ANS 623 vai trazer revolução real nos planos de saúde
Por Marcelo Izumi
A Resolução Normativa nº 623/2024 da Agência Nacional de Saúde Suplementar (ANS), marca um ponto de inflexão no setor de saúde suplementar. Mais do que estabelecer novas obrigações, a norma acelera uma transformação que já estava em curso, criando um ambiente regulatório que favorece operadoras dispostas a investir em experiência do cliente e eficiência operacional. Quando a regulação torna obrigatórias práticas como integração de canais de atendimento e rastreabilidade completa, ela está alinhando o mercado com tendências que empresas inovadoras já adotavam voluntariamente.
A norma, que entrou em vigor em julho de 2025, estabelece parâmetros fundamentais: rastreabilidade de atendimentos, protocolos para todas as solicitações, transparência nas negativas e, principalmente, omnicanalidade real. Esses requisitos criam uma base sólida para operadoras que já investem em transformação digital e pressionam aquelas que resistiam à modernização.
A obrigatoriedade do atendimento virtual integrado aos canais presencial e telefônico representa uma oportunidade estratégica. Operadoras que já desenvolviam capacidades digitais podem agora diferenciar-se pela qualidade da experiência omnichannel, enquanto aquelas que dependiam exclusivamente de modelos tradicionais enfrentam desafios de adaptação acelerada.
A exigência de que prazos sejam iniciados independentemente do canal utilizado elimina uma fonte de frustração histórica dos beneficiários e cria condições para que tecnologias de integração demonstrem seu valor real. Operadoras que investem em soluções robustas de unificação de dados e processos terão vantagem competitiva clara sobre aquelas que tentam resolver a integração de forma superficial.
A medição obrigatória da resolutividade representa o aspecto mais transformador da norma. Não basta mais processar demandas; é preciso resolver problemas na primeira interação. Essa mudança de paradigma cria demanda por tecnologias que aumentem o First Call Resolution (FCR) e capacitem equipes para diagnósticos mais precisos e soluções mais efetivas. Empresas que conseguem combinar inteligência artificial, análise de dados e capacitação humana estarão melhor posicionadas nesse cenário.

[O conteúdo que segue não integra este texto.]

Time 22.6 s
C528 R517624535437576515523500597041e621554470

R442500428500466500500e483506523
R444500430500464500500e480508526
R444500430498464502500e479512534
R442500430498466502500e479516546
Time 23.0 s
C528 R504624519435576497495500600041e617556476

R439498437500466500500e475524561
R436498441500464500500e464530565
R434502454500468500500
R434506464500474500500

A promessa da ANS de divulgar trimestralmente rankings de excelência e redução de reclamações adiciona uma camada de pressão competitiva que o mercado, sozinho, não conseguiu criar. Transparência forçada tem o poder de acelerar mudanças que a concorrência tradicional não promoveu. Operadoras que se destacarem nas métricas ganharão vantagem reputacional; as demais enfrentarão exposição pública de suas deficiências.

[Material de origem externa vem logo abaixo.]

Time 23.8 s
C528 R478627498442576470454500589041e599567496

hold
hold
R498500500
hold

Mas há um risco subjacente nessa regulação: a tentação de automatizar respostas para cumprir métricas sem resolver problemas de fundo. A pressão por protocolos, rastreabilidade e prazos pode levar operadoras a investirem pesado em sistemas que aparentam eficiência sem entregar experiência real. A diferença entre compliance regulatório e transformação operacional será o que separará empresas genuinamente evoluídas daquelas que apenas se adaptaram superficialmente.

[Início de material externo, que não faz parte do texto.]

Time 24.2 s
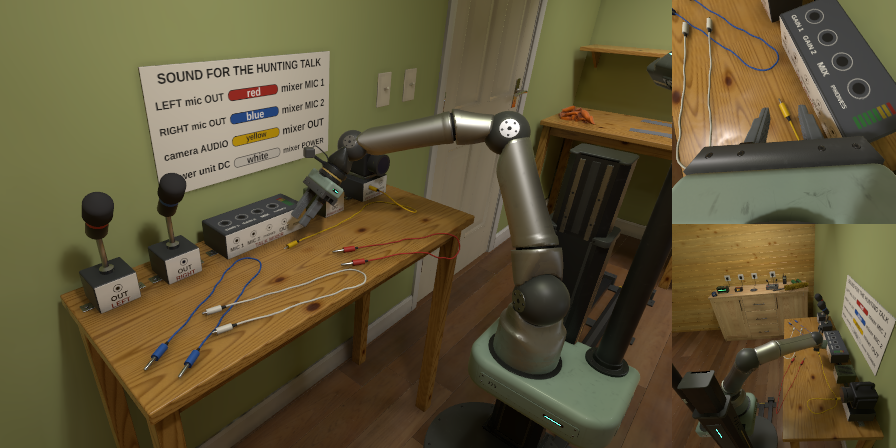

A omnicanalidade, agora obrigatória, precisa ir além da integração técnica. Significa repensar processos, treinar equipes e, principalmente, aceitar que o beneficiário tem o direito de transitar entre canais sem perder contexto ou recomeçar jornadas. Empresas acostumadas a silos operacionais enfrentarão desafios estruturais significativos.
Do ponto de vista estratégico, a RN 623 acelera uma diferenciação que já estava em curso: operadoras tecnologicamente preparadas consolidam vantagem competitiva, enquanto aquelas dependentes de processos manuais e fragmentados enfrentam pressões de adequação.
O setor de saúde suplementar entra numa fase onde eficiência operacional e experiência do cliente convergem como imperativos regulatórios e comerciais. Essa convergência cria oportunidades para tecnologias que integram canais, automatizam processos repetitivos e amplificam a capacidade humana de resolver problemas complexos. As operadoras que compreenderem a RN 623 como catalisador de transformação, e não apenas como custo de compliance, estarão preparadas para liderar um mercado que finalmente alinha regulação, tecnologia e experiência do cliente numa direção consistente.
*Marcelo Izumi, cofundador é diretor de negócios da Octágora e especialista em Desenvolvimento de Novos Negócios e Estratégia, com mais de 20 anos de experiência em tecnologia.